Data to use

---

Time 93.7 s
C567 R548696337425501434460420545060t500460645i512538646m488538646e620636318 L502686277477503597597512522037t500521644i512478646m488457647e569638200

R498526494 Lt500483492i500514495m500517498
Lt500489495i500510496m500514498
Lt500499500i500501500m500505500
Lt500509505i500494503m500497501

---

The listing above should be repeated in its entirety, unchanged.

Time 93.7 s
C567 R548696337425501434460420545060t500460645i512538646m488538646e620636318 L502686277477503597597512522037t500521644i512478646m488457647e569638200

R498526494 Lt500483492i500514495m500517498
Lt500489495i500510496m500514498
Lt500499500i500501500m500505500
Lt500509505i500494503m500497501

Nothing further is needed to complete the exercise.